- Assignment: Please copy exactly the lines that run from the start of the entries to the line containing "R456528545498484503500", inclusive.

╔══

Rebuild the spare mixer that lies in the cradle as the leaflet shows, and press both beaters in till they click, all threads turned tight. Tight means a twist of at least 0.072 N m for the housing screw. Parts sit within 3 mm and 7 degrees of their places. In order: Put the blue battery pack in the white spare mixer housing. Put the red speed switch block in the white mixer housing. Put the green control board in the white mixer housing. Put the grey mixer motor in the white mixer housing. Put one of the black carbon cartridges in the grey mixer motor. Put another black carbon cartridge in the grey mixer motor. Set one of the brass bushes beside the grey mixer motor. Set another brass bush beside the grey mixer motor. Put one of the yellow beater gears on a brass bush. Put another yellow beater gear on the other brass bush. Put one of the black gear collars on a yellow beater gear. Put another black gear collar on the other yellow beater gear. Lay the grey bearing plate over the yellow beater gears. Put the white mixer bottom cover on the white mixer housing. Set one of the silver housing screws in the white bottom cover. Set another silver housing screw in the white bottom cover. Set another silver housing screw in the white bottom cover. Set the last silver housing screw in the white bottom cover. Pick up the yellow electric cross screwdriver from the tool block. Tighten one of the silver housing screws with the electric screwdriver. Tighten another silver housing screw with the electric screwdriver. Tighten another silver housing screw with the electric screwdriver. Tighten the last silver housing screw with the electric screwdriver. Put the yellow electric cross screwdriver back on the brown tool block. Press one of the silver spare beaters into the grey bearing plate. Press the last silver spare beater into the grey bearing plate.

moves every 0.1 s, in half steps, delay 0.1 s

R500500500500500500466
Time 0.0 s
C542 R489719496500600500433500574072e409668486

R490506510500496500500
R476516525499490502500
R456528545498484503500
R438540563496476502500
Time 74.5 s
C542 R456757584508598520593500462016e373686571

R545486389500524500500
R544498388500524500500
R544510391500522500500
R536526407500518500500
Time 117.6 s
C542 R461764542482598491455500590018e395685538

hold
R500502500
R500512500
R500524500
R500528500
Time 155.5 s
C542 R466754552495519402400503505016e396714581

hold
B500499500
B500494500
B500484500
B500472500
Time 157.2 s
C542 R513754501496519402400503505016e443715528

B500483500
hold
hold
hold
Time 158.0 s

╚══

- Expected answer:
Rebuild the spare mixer that lies in the cradle as the leaflet shows, and press both beaters in till they click, all threads turned tight. Tight means a twist of at least 0.072 N m for the housing screw. Parts sit within 3 mm and 7 degrees of their places. In order: Put the blue battery pack in the white spare mixer housing. Put the red speed switch block in the white mixer housing. Put the green control board in the white mixer housing. Put the grey mixer motor in the white mixer housing. Put one of the black carbon cartridges in the grey mixer motor. Put another black carbon cartridge in the grey mixer motor. Set one of the brass bushes beside the grey mixer motor. Set another brass bush beside the grey mixer motor. Put one of the yellow beater gears on a brass bush. Put another yellow beater gear on the other brass bush. Put one of the black gear collars on a yellow beater gear. Put another black gear collar on the other yellow beater gear. Lay the grey bearing plate over the yellow beater gears. Put the white mixer bottom cover on the white mixer housing. Set one of the silver housing screws in the white bottom cover. Set another silver housing screw in the white bottom cover. Set another silver housing screw in the white bottom cover. Set the last silver housing screw in the white bottom cover. Pick up the yellow electric cross screwdriver from the tool block. Tighten one of the silver housing screws with the electric screwdriver. Tighten another silver housing screw with the electric screwdriver. Tighten another silver housing screw with the electric screwdriver. Tighten the last silver housing screw with the electric screwdriver. Put the yellow electric cross screwdriver back on the brown tool block. Press one of the silver spare beaters into the grey bearing plate. Press the last silver spare beater into the grey bearing plate.

moves every 0.1 s, in half steps, delay 0.1 s

R500500500500500500466
Time 0.0 s
C542 R489719496500600500433500574072e409668486

R490506510500496500500
R476516525499490502500
R456528545498484503500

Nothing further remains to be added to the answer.